An indoor commercial hydroponic grow facility.

Image source: Getty Images.

Scotts Miracle-Gro

The other ancillary marijuana stock that has a reasonably low forward P/E ratio relative to other cannabis stocks is Scotts Miracle-Gro (NYSE:SMG).

Now, to be clear, whereas Innovative Industrial Properties and direct marijuana players are entirely reliant on the cannabis industry, Scotts Miracle-Gro derived only 11% of total sales from its medical-marijuana-focused subsidiary Hawthorne Gardening Co. in fiscal 2017. That's an important distinction, and one that investors would want to keep in mind when comparing Scotts Miracle-Gro to more of a pure-play weed stock.

In recent months, Scotts' stock has come under fire for two reasons. First, there's been the late start in the U.S. to the lawn and garden season. Even though we're only talking about a business that tends to grow by the low to mid single digits, this traditional industry provided 89% of Scotts' total sales in 2017.

The other issue has been slowing sales at Hawthorne. The main culprit here has been disorganization in California, including delayed licensing and retail application approvals. During the second quarter, sales at Hawthorne, which primarily provides hydroponic solutions (for growing plants in a nutrient-rich water solvent) to the medical cannabis industry, fell by a disappointing 29% from the year-ago period to $41.8 million. 
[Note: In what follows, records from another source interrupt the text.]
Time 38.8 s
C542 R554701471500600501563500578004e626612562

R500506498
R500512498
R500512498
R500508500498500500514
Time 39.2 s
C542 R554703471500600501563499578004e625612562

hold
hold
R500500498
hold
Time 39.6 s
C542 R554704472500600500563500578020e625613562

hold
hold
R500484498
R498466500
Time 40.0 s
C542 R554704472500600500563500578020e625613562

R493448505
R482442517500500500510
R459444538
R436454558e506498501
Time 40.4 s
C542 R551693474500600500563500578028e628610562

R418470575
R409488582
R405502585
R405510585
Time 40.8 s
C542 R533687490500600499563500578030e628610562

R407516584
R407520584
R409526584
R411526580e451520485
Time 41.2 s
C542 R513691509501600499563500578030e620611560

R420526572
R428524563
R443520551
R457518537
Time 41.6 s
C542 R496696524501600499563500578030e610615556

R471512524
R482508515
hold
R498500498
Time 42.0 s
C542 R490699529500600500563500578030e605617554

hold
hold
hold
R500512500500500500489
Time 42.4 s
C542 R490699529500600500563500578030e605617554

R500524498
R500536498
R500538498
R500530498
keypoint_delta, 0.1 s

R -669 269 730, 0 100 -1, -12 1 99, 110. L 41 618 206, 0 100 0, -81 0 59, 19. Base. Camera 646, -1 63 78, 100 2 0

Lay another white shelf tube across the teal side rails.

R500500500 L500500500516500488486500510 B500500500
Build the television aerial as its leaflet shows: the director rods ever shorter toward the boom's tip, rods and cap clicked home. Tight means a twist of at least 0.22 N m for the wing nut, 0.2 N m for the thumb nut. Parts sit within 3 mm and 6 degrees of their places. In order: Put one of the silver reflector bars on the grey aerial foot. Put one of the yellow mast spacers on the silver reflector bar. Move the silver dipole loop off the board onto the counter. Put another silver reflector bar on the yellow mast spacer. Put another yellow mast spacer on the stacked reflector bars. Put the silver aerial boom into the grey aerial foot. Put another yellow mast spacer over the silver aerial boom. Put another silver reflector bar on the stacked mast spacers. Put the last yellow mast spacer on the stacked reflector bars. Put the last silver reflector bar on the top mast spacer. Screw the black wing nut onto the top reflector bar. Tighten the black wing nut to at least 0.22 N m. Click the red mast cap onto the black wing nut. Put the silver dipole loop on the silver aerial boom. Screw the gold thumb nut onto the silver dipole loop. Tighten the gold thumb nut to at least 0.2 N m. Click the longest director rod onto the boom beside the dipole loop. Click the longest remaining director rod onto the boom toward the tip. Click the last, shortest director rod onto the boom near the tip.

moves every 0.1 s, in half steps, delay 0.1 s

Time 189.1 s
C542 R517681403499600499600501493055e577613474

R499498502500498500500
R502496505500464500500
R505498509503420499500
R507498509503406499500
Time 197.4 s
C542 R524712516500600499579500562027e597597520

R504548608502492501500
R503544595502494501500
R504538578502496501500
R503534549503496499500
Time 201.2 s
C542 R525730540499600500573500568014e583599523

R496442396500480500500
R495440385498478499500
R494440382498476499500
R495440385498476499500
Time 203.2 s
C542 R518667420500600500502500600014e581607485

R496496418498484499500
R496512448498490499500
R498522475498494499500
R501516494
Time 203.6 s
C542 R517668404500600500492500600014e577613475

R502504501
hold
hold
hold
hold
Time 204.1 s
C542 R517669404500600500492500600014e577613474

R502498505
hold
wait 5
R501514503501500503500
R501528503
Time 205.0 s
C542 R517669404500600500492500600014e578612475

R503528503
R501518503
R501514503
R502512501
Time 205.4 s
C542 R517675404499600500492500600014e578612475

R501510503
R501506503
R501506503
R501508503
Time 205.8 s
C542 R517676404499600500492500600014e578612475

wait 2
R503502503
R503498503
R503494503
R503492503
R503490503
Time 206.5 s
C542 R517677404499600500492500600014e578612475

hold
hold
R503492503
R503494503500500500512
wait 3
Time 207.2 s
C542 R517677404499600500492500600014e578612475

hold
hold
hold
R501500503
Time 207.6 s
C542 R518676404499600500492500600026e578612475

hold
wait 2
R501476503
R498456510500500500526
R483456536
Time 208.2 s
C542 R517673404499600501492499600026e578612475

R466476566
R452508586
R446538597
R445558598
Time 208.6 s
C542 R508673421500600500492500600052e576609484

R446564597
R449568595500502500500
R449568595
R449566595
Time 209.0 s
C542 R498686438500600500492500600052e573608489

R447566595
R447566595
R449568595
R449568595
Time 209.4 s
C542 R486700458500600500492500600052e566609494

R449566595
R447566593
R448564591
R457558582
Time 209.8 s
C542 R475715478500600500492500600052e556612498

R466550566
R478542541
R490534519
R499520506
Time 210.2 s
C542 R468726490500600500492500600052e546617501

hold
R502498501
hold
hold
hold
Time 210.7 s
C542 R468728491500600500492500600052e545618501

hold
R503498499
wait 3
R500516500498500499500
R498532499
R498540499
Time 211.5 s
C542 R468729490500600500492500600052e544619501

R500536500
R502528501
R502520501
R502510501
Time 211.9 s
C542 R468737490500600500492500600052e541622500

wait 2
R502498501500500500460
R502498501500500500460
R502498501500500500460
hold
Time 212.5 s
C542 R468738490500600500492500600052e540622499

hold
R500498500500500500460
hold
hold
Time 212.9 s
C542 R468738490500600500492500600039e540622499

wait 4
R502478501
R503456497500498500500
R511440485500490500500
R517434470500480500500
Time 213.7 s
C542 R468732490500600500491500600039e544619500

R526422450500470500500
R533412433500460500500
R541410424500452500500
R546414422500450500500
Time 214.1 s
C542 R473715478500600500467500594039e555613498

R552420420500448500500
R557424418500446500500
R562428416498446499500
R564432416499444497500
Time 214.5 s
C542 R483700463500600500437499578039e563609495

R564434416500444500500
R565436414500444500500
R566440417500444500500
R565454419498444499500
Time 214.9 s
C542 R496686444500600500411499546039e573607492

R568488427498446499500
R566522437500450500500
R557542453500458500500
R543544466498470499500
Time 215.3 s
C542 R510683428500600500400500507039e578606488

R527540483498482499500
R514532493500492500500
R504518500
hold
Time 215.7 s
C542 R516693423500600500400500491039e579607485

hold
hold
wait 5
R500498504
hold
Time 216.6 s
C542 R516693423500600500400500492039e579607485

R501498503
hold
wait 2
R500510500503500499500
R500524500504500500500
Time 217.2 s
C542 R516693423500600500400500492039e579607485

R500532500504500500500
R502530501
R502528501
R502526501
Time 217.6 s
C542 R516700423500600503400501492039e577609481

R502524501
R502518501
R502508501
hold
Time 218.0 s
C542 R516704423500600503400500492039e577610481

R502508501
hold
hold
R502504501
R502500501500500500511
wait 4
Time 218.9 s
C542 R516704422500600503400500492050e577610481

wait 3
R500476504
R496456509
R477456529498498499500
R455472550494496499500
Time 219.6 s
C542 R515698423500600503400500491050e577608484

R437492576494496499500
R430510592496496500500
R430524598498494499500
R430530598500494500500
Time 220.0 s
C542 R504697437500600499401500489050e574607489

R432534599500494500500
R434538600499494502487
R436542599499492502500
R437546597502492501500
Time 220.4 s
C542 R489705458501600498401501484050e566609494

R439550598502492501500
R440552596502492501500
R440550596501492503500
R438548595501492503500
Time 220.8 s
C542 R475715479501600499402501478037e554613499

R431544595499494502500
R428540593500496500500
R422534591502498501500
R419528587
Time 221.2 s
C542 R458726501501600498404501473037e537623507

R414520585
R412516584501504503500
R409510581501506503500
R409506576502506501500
If there is a positive, it could be the recently completed acquisition of Sunlight Supply in early June. Sunlight Supply complements Hawthorne's existing products perfectly by adding new hydroponic and lighting solutions to its product line. Even with an adjusted negative impact of $0.30 to $0.40 per share on earnings in fiscal 2018, the Sunlight Supply acquisition, coupled with a maturing California cannabis market, should yield healthier growth from Hawthorne in 2019 and beyond. 

Though Scotts Miracle-Gro lacks the incredible top-line growth potential of traditional pot stocks, its forward P/E of 18 could be ripe for the picking.